My first date with the Muslim community was kind of arranged, it kind of felt like a blind date. It was just before my Nikkah, and it seemed like everyone knew- or thought they knew about the ins and outs of my relationship when we had tried our best to keep it as private as possible. People couldn’t get enough of the low down about who I was marrying, and why I had kept it from them, it felt like they were foaming at the mouth a little, which only made me want to keep it from them more. I had an uneasy feeling about the people around me,  I heard the sharp whispers, and I ended up doing what I always do, ignored it, hoping someone will take heed, and be a little ashamed and think, “maybe I should be worrying about my own love life?”.

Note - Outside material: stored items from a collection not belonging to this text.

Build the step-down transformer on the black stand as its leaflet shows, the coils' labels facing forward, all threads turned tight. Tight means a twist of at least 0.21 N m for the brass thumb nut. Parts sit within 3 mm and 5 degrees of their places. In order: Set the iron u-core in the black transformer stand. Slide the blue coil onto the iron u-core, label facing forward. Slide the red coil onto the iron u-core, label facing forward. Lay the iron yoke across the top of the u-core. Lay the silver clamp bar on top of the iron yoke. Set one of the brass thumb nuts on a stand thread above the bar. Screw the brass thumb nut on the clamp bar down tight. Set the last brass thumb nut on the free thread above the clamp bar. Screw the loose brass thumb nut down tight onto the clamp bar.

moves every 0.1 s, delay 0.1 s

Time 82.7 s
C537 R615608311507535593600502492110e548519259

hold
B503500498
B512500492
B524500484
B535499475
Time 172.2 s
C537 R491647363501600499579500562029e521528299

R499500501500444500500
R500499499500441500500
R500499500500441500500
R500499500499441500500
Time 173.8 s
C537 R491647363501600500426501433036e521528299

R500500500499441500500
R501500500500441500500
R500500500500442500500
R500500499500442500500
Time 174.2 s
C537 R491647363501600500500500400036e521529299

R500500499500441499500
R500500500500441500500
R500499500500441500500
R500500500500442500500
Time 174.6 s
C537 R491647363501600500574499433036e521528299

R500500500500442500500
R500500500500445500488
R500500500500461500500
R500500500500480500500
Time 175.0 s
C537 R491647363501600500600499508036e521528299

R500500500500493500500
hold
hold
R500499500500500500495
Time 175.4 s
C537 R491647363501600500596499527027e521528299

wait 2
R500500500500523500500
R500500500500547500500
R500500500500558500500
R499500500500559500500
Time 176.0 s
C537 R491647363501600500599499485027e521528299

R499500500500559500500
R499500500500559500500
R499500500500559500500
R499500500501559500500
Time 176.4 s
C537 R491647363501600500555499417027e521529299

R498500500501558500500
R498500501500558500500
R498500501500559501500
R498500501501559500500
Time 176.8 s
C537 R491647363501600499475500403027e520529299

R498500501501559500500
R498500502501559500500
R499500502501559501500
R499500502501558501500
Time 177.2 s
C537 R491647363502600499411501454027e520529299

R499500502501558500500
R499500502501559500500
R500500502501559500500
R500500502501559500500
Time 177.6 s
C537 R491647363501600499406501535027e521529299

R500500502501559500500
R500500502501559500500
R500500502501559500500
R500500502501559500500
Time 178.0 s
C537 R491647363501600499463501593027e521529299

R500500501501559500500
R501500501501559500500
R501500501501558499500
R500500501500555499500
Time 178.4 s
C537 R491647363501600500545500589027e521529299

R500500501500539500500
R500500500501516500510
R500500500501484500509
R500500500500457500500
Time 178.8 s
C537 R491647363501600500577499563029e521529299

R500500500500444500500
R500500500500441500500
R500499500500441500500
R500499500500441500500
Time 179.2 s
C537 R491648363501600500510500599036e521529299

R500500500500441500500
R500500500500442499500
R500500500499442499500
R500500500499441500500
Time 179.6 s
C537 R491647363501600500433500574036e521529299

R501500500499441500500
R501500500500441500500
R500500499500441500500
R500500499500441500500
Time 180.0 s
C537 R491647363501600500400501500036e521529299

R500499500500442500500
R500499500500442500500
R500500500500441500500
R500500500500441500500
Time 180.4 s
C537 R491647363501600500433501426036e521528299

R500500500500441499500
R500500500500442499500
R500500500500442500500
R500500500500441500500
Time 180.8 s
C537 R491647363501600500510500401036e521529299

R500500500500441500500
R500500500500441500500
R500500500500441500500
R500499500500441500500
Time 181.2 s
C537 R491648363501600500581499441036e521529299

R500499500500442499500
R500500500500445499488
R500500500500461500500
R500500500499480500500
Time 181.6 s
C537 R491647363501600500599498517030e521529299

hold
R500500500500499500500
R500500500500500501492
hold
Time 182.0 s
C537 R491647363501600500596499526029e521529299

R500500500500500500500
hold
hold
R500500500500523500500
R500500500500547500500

I guess we were bought up on the practices that encourage keeping things to ourselves for a number of reasons:

  1. It may not work out, and having our privacy is such an underrated practice in this day and age.
  2. If things do work out, we want to protect it.
  3.  Internalising that it is ok to owe nothing to your community, particularly those who don’t wish to know you, but wish to know all about you (understand the difference).
  4. Hassad, we are constantly on high alert for some reason, mostly when it comes to our relationships as it seems there is so much at stake, especially within our current climate so much out there designed to break the institution of marriage.
  5. We are encouraged in Islam to keep matters between the husband and wife private.

On a break

After I got married, it was great for a while, I kept it long distance with the community, I felt invincible and happy. I didn’t feel their clinginess anymore, texting slowed and came to a halt. I didn’t feel the draining pull and tug of war of words between frenemies. I didn’t need to explain myself or paste a smile for people I don’t particularly like, I didn’t feel uncomfortable, or feel the artificial energy of forced friendships. It felt great!

But there was still an uncomfortable elephant bubbling under the surface,  see the thing is not many of the women I knew in my community were invited to my wedding.  Marrying young, means not necessarily being able to cater for thousands of people.

The ironic part was, many of the people I was unable to invite to my wedding, turned out to say some really malicious, and unkind things behind my back. Leading me to feel incredibly grateful for my intuition, that perfect little survival kit that Allah placed in the pit of my stomach that seems to accumulate a lot of acids every time something feels – odd.  It seemed that I had made the right decision.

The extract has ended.